Mas a história de nós 6, veio assim, num susto, de repente, numa Segunda-feira à tarde, num teste gravidez que era só pra descargo de consciência porque a menstruação estava uns 3 dias atrasada. Fiquei em choque. A teoria ficou longe da prática. Em que momento eu não tinha prestado atenção na aula?  Fernando tinha completado 1 ano dias atrás, eu não me sentia preparada pra começar tudo de novo ainda.

Tem coisas que a gente deixa nas mãos do destino e de Deus, 6 é um número bonito, agora meu número da sorte. Meus dois filhos, serão irmãos com idades próximas, vão poder compartilhar tanta coisa juntos. Vão se estapear também, puxar o cabelo um do outro, correr pela casa, gritar, implicar, dizer repetidas vezes “mãe olha ele”, “mãe, foi ele que começou”.
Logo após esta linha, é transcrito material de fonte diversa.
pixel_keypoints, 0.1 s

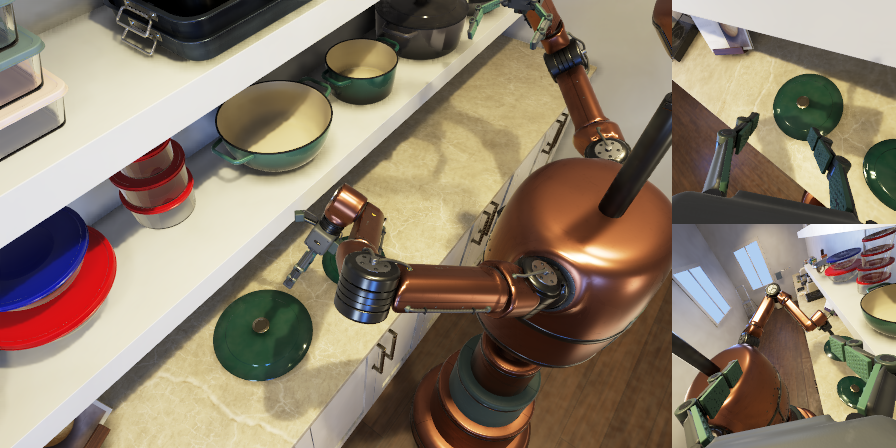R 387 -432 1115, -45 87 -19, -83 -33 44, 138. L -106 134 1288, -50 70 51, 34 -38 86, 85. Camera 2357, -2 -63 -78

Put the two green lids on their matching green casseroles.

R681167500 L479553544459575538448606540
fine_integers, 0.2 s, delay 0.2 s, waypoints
Mas vão se amar, vão brincar juntos e estar lá um pelo outro até o fim da vida. Porque maior missão do que colocar um filho no mundo, amá-lo, educa-lo, é proporcionar que ele aprenda a amar incondicionalmente, compreender, e apoiar quem está perto (independente se é irmão, primo, pai e etc). Ensinar que fazer feliz um ao outro, faz parte da própria felicidade.

Viva a fraternidade! Viva meus dois filhos (digo, 4 hehehe)!”